- April
Posted By : Adrian Chan
The Not Being here of Twitter, and No Being here of Friendfeed

People are again afoot, around the world, in protest. Protesting against (Iraq, Paris, Haiti), protesting for (China, South Korea, Irvine, CA). Pro-tests by Chinese students at American universities for Chinese pride. Con-tests in Iraq against American “occupiers.” Marching, gathering, mobbing, to launch waves of protest, or encircling, rioting, stalking, to counter and disrupt. Protesters united, in expressions of support, or opposition. What binds them is a commonality of purpose, and commonality of identity.

Tribal, institutional, chaotic, swelling, faltering, people in numbers large and small, inspired, desperate, at the brink of panic and rising to their feet, humanity in motion propelled forward by the high-pressure flux of frustration that screams between the rock and the hard place, a river of individual intensities brought together by historical necessity and the collective inevitability of a shared insistence that the future not be what it’s becoming to so many, suddenly and at once: a void, and elsewhere.

Where else but in the river of information and flow of collective consciousnesses does culture form by dint of link and aggregate through disintermediation? Presence that is absence, being there where there is no there there. Feeds fed into rivers and yet each of us stands in his own stream. That curious crowd that can be seen but cannot be seen looking back. The propagation of messages that only rarely circulate and loop, falling into runs and rounds, and which more often than not fade out as a trail does when it’s tail is long.

Audiences — the reason we’re here, and for why we speak, in front of or alongside, amongst and in between. Gaps are hard to fill online, though they are what our media paper over and interconnect. Echoes in a chamber of webbing, ribbons of time coming undone, discontinuous, cut, deferred, and delayed. The Self, interrupted.

Friendfeed, aggregation of disaggregated talk, confuses me. I don’t feel in the river, as I do with Twitter. With Twitter, while it flows too strongly and loud, I feel as if I’m standing in the same stream as everyone else. And while I know this is false, it’s an illusion that twitter’s display successfully maintains. Friendfeed is not all of the river, and not all of those who stand in the river that I know flows through twitter. It remarks to me that my friends have posted, which is impersonal and distant, and though I holler like all others to tweet on twitter, I’d rather hear the hollering than read a report.

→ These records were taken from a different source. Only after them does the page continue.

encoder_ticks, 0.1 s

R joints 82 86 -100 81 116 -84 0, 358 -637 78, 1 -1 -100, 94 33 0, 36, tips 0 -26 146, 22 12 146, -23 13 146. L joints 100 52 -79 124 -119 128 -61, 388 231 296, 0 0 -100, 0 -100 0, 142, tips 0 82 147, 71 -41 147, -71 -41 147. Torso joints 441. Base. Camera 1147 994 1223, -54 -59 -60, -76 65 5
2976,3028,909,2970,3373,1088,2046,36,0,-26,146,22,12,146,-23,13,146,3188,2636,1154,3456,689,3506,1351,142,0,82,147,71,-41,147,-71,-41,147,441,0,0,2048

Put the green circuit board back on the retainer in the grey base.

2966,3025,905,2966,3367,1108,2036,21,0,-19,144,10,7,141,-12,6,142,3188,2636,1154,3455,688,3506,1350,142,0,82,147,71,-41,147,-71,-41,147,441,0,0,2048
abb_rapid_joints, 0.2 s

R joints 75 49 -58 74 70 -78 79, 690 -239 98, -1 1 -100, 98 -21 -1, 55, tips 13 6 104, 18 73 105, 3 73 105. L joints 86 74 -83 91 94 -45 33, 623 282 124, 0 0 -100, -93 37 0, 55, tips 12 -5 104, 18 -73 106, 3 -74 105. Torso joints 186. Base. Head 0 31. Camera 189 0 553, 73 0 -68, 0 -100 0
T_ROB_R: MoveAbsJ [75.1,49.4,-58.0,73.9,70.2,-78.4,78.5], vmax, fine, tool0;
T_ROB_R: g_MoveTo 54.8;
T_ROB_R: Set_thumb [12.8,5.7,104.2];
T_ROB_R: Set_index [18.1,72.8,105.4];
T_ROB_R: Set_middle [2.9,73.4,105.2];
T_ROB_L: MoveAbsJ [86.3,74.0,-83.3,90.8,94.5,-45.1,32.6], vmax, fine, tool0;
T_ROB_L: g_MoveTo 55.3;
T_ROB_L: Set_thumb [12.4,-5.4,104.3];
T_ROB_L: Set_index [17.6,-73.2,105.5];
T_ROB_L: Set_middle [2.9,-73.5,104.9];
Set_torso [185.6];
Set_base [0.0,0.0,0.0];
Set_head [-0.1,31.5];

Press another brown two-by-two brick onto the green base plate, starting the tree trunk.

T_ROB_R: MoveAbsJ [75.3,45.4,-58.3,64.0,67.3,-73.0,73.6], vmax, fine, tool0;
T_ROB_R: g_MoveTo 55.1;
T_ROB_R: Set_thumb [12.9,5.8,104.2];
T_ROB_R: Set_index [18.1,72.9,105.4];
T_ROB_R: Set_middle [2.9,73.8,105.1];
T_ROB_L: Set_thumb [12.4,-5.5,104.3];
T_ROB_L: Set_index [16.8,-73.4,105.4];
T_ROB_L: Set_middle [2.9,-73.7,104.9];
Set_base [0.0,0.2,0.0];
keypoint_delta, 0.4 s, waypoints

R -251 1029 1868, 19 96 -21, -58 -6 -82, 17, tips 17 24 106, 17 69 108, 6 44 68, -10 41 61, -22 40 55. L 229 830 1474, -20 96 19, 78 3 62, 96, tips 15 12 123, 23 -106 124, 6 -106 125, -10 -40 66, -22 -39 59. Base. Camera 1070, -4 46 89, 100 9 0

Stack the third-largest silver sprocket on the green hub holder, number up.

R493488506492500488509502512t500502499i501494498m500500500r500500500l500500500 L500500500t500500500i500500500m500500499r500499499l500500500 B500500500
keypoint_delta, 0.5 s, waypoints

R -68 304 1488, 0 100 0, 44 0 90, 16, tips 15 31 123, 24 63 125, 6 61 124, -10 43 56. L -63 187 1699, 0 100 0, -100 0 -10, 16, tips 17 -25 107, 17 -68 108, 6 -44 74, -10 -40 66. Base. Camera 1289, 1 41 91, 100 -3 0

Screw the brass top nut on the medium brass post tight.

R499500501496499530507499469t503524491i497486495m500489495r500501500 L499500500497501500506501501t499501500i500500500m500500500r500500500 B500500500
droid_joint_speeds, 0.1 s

Crowds do according to how they are moved. Markets make as they are made. Production produces by how it is produced. We live in the communication age. Talk is our production, the communicating self informs. Information is our market. Meaning is the means of our production. Disrupted and disaggregated, we go social to re-mediate our meaning.

Bound no longer to the earth, it is up to us to bind with one another.